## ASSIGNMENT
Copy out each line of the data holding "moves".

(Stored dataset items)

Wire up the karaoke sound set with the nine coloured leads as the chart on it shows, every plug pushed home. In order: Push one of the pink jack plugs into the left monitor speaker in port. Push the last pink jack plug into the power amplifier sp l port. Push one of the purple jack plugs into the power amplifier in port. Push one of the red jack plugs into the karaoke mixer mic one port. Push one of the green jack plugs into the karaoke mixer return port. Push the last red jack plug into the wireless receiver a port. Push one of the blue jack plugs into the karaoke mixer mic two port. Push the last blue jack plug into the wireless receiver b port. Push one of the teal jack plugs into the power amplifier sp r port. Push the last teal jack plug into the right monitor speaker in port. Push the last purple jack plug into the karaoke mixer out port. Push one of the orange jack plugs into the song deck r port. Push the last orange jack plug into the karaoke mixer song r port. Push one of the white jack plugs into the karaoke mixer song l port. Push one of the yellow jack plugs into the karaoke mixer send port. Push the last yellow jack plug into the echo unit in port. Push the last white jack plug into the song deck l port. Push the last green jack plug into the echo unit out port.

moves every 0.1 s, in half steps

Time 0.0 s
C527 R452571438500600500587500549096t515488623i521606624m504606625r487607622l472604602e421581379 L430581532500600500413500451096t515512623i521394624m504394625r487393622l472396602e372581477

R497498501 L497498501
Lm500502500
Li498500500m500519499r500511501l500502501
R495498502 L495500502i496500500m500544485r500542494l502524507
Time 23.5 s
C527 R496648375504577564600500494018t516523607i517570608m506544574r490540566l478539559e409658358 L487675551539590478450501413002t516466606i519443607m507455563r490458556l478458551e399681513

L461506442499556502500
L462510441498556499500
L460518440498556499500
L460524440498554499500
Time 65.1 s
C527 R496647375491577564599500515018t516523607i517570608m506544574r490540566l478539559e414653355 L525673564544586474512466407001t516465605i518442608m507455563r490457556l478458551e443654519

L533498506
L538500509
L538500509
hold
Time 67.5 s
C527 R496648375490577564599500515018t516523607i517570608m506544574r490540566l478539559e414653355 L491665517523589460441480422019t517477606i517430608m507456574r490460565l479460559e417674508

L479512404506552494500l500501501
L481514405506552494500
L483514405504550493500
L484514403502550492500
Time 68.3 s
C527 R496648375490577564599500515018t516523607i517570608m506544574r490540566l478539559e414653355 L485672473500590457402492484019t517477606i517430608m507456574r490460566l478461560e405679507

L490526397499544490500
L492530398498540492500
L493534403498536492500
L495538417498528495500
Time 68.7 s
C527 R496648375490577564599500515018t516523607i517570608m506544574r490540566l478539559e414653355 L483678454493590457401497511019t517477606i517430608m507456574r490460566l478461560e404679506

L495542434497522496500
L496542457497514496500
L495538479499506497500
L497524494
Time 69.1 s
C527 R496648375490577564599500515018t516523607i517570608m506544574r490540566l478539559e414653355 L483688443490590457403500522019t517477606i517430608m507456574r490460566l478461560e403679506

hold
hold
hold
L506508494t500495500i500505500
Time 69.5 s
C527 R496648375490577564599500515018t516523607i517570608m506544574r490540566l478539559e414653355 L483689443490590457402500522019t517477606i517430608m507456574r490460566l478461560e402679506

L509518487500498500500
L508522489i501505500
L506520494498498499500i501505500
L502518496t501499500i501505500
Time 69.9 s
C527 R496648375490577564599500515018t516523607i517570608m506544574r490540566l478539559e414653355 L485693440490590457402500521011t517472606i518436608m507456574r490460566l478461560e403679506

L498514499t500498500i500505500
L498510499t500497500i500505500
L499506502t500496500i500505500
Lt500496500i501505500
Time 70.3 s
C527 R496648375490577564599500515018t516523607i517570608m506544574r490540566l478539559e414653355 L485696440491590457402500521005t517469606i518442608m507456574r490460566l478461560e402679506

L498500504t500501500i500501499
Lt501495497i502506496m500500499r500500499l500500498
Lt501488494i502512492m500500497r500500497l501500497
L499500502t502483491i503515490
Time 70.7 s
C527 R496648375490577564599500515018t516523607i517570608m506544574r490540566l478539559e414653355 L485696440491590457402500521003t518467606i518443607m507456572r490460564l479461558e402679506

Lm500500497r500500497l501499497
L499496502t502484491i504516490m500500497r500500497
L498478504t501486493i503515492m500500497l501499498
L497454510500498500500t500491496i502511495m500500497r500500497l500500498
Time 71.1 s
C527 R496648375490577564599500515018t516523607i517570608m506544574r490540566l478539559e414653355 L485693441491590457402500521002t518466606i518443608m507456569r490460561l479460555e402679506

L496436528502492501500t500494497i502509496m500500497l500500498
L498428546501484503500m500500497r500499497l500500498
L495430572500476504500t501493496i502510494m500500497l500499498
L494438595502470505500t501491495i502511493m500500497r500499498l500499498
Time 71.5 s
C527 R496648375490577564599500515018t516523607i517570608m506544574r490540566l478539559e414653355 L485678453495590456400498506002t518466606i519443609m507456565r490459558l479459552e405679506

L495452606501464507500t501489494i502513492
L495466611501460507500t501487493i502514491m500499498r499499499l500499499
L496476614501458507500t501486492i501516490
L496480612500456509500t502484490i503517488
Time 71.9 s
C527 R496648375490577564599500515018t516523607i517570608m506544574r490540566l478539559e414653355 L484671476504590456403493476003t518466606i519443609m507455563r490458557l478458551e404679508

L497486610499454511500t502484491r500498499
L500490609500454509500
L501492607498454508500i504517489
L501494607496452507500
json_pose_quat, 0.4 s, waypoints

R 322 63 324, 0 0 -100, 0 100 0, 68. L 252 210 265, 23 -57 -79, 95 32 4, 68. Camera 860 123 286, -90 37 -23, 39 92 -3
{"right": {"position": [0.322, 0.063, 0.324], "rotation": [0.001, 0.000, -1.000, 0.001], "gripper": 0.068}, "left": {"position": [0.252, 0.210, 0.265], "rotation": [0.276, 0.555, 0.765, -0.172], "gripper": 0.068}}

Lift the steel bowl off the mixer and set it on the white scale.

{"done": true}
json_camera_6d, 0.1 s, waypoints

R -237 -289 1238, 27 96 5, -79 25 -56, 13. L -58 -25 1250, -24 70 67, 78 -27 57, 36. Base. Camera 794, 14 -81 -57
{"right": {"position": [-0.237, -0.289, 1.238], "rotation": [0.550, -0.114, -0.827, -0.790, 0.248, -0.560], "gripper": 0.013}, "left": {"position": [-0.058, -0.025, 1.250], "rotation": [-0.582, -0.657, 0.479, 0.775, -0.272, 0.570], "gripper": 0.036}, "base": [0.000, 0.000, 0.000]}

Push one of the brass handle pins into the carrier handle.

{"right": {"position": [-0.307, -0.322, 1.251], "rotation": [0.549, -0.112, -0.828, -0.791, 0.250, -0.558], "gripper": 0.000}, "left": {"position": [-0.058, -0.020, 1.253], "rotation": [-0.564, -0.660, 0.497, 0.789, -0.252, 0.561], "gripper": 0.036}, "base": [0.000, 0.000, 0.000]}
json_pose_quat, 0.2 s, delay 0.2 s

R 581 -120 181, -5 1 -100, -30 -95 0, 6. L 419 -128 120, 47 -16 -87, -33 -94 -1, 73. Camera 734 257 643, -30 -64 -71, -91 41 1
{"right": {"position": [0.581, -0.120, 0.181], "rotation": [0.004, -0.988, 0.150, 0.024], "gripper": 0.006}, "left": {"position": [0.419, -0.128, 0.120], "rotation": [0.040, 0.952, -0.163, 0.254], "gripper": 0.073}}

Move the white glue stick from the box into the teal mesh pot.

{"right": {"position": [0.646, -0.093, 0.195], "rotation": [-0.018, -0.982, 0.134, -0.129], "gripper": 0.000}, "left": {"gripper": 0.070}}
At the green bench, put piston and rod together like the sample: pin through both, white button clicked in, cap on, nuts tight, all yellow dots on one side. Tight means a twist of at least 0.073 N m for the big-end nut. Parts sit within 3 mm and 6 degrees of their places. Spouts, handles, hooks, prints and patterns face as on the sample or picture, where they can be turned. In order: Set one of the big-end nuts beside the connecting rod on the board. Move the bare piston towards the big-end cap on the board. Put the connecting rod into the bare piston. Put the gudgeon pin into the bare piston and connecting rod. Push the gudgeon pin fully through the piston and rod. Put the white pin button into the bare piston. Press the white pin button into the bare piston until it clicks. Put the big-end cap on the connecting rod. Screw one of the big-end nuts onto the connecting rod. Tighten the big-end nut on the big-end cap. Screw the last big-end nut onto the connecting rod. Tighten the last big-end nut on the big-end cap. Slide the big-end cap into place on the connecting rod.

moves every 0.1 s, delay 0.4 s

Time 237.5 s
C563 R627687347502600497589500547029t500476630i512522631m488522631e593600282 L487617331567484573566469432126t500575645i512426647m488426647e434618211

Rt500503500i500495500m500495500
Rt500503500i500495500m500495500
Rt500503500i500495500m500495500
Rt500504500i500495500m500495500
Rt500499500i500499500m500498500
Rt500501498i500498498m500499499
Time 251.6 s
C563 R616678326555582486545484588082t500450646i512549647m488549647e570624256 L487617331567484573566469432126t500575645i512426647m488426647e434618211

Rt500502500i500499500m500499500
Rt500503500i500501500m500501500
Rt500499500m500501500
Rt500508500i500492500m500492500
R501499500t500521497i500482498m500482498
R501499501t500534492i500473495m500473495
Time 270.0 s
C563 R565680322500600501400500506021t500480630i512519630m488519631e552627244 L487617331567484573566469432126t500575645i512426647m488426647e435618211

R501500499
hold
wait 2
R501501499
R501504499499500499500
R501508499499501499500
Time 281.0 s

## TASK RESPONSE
moves every 0.1 s, in half steps
moves every 0.1 s, delay 0.4 s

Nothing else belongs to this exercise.